Aligning stories with business goals - AWS Prescriptive Guidance

Aligning stories with business goals

After you perform business and technical assessments, we recommend that you create a diagram that includes a set of stories for each level of data usage maturity. This visualization makes it easy to align your data usage with your company's business goals. For example, a near real-time fraud detection business outcome requires a near real-time actions capability story.  

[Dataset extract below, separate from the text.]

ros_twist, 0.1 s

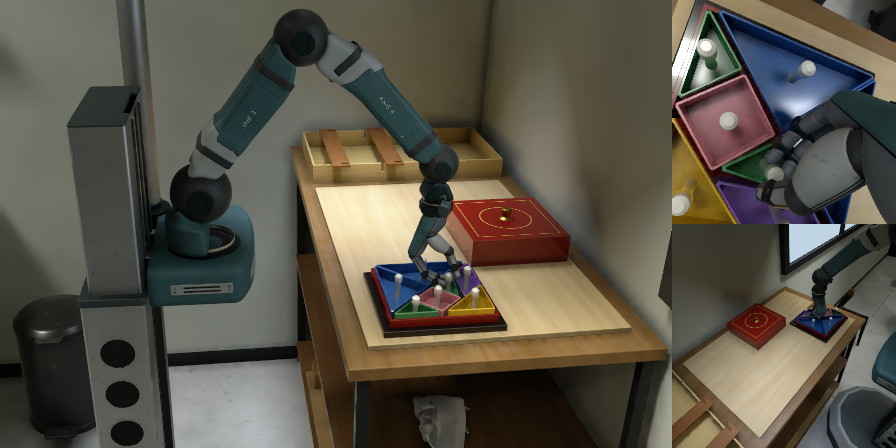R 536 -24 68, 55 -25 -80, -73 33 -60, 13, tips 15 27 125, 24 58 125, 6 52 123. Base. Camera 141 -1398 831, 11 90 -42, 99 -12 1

The stories are technical capabilities, data sharing mechanisms, people, and processes that are required to achieve the business goals. You write the business outcomes on the right side of the diagram based on your business discovery interviews, and fill the status of each story based on technical assessments. You can then select the stories your company should work on, and create a roadmap.  

The following diagram shows whether each story is required, based on business outcomes. It also shows the current status of each story based on information that you collected in technical assessments. The diagram is usually followed by a report that explains each status in detail.

Visualizing enablement stories for each data maturity phase

You work back from the right side (Business outcomes) to the left side to enable the stories. For example, to enable a story in the third stage (Insights and reports), you have to enable its dependencies in the second stage (Data lake) and first stage (Data foundation).

Based on the assessment and the requirements for business outcomes, each story is classified as green, yellow, gray, or red.

  • Green means that the story is in place and can scale to deliver the business outcomes. For example, in the diagram, the CDC ingestion story in the first (Data foundation) stage is green, which means that the company has the tools and process to accomplish the story for the data source they have. The Better customer experience business outcome requires ingesting relevant customer data and enriching it with other data inside the company, to better understand the customer and provide personalization.

  • Yellow means that the capability or process exists, but it is not fully functional or will not support the scale that the business outcome requires. For example, in the diagram, the Centralized data catalog story in the second (Data lake) stage is yellow. This indicates that the company has a central data catalog, but the catalog isn't fully populated with the metadata required by the other stages, or it's used by only a few business areas. This classification impacts the data sharing capabilities in the next (Insights and reports) stage.

  • Gray means that the story isn't required.

  • Red means that the story is required by business outcomes but hasn't been implemented. For example, in the diagram, the Data sharing story in the Insights and reports stage is red. Creating a comprehensive machine learning model for customer recommendations requires grouping datasets, which requires data sharing capabilities. However, this story hasn't been implemented. In this example, data sharing also requires capabilities in the Data lake stage to be fully functional, at least for the datasets that are part of the models, but you can see that Data stewardship hasn't been implemented.

The story Data privacy, protection, and compliance (in the Data lake stage) is always required, and it becomes more relevant as data privacy regulations are pushed by new data protection requirements. For example, the General Data Protection Regulation (GDPR) started in the US with the Virginia Consumer Data Protection Act (CDPA) and the California Consumer Privacy Act (CCPA), and is already in place for some Latin American countries such as Lei Geral de Proteção a Dados Pessoais (LGPD) in Brazil, Mexican data protection in Mexico, Data Protection in Colombia, Law 29733 in Peru, and Argentina Personal Data Protection laws.